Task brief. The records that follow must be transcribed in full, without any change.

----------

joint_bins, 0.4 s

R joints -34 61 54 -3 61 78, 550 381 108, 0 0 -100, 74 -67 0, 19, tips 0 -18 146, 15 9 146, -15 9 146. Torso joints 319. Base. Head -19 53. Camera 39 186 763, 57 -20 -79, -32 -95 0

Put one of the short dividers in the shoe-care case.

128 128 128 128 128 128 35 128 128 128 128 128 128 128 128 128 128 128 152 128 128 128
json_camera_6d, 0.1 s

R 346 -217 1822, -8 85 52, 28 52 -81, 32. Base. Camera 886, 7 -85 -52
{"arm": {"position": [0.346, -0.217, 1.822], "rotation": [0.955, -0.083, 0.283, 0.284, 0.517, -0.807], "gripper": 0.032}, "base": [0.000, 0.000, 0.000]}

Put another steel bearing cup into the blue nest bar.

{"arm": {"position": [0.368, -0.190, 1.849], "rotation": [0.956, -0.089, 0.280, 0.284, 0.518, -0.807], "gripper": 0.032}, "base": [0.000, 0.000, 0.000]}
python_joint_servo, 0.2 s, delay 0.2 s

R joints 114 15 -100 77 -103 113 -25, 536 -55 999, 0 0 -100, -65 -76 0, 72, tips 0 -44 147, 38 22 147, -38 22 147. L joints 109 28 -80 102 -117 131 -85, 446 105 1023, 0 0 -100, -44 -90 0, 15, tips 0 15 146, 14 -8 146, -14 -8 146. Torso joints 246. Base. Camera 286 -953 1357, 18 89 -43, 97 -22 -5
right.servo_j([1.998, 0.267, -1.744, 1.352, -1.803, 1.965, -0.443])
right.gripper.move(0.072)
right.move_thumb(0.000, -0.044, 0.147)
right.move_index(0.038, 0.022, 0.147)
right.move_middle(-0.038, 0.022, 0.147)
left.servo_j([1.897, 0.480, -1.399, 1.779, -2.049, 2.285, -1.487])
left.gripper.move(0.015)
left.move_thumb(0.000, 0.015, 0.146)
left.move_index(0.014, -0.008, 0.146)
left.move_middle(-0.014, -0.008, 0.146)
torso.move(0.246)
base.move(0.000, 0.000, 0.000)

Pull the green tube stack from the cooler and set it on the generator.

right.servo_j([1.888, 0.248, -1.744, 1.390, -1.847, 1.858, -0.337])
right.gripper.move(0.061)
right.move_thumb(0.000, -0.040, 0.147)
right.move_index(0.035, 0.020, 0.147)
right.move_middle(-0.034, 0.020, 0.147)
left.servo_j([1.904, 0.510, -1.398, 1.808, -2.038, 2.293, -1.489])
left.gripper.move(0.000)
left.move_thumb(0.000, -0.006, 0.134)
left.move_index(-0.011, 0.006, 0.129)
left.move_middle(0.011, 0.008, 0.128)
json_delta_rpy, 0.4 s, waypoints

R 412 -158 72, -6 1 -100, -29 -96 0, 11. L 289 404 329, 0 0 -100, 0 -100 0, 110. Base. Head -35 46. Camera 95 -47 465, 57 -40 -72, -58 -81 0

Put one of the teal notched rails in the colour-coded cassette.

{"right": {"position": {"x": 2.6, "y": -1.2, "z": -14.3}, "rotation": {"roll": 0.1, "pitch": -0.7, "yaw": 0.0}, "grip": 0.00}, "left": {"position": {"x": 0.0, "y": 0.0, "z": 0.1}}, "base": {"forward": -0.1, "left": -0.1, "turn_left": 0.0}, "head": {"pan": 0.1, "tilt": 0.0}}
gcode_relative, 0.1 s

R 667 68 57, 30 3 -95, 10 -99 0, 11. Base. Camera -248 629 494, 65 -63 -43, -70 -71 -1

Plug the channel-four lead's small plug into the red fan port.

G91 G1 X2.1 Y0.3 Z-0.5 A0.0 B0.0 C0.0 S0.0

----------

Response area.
joint_bins, 0.4 s

R joints -34 61 54 -3 61 78, 550 381 108, 0 0 -100, 74 -67 0, 19, tips 0 -18 146, 15 9 146, -15 9 146. Torso joints 319. Base. Head -19 53. Camera 39 186 763, 57 -20 -79, -32 -95 0

Put one of the short dividers in the shoe-care case.

128 128 128 128 128 128 35 128 128 128 128 128 128 128 128 128 128 128 152 128 128 128
json_camera_6d, 0.1 s

R 346 -217 1822, -8 85 52, 28 52 -81, 32. Base. Camera 886, 7 -85 -52
{"arm": {"position": [0.346, -0.217, 1.822], "rotation": [0.955, -0.083, 0.283, 0.284, 0.517, -0.807], "gripper": 0.032}, "base": [0.000, 0.000, 0.000]}

Put another steel bearing cup into the blue nest bar.

{"arm": {"position": [0.368, -0.190, 1.849], "rotation": [0.956, -0.089, 0.280, 0.284, 0.518, -0.807], "gripper": 0.032}, "base": [0.000, 0.000, 0.000]}
python_joint_servo, 0.2 s, delay 0.2 s

R joints 114 15 -100 77 -103 113 -25, 536 -55 999, 0 0 -100, -65 -76 0, 72, tips 0 -44 147, 38 22 147, -38 22 147. L joints 109 28 -80 102 -117 131 -85, 446 105 1023, 0 0 -100, -44 -90 0, 15, tips 0 15 146, 14 -8 146, -14 -8 146. Torso joints 246. Base. Camera 286 -953 1357, 18 89 -43, 97 -22 -5
right.servo_j([1.998, 0.267, -1.744, 1.352, -1.803, 1.965, -0.443])
right.gripper.move(0.072)
right.move_thumb(0.000, -0.044, 0.147)
right.move_index(0.038, 0.022, 0.147)
right.move_middle(-0.038, 0.022, 0.147)
left.servo_j([1.897, 0.480, -1.399, 1.779, -2.049, 2.285, -1.487])
left.gripper.move(0.015)
left.move_thumb(0.000, 0.015, 0.146)
left.move_index(0.014, -0.008, 0.146)
left.move_middle(-0.014, -0.008, 0.146)
torso.move(0.246)
base.move(0.000, 0.000, 0.000)

Pull the green tube stack from the cooler and set it on the generator.

right.servo_j([1.888, 0.248, -1.744, 1.390, -1.847, 1.858, -0.337])
right.gripper.move(0.061)
right.move_thumb(0.000, -0.040, 0.147)
right.move_index(0.035, 0.020, 0.147)
right.move_middle(-0.034, 0.020, 0.147)
left.servo_j([1.904, 0.510, -1.398, 1.808, -2.038, 2.293, -1.489])
left.gripper.move(0.000)
left.move_thumb(0.000, -0.006, 0.134)
left.move_index(-0.011, 0.006, 0.129)
left.move_middle(0.011, 0.008, 0.128)
json_delta_rpy, 0.4 s, waypoints

R 412 -158 72, -6 1 -100, -29 -96 0, 11. L 289 404 329, 0 0 -100, 0 -100 0, 110. Base. Head -35 46. Camera 95 -47 465, 57 -40 -72, -58 -81 0

Put one of the teal notched rails in the colour-coded cassette.

{"right": {"position": {"x": 2.6, "y": -1.2, "z": -14.3}, "rotation": {"roll": 0.1, "pitch": -0.7, "yaw": 0.0}, "grip": 0.00}, "left": {"position": {"x": 0.0, "y": 0.0, "z": 0.1}}, "base": {"forward": -0.1, "left": -0.1, "turn_left": 0.0}, "head": {"pan": 0.1, "tilt": 0.0}}
gcode_relative, 0.1 s

R 667 68 57, 30 3 -95, 10 -99 0, 11. Base. Camera -248 629 494, 65 -63 -43, -70 -71 -1

Plug the channel-four lead's small plug into the red fan port.

G91 G1 X2.1 Y0.3 Z-0.5 A0.0 B0.0 C0.0 S0.0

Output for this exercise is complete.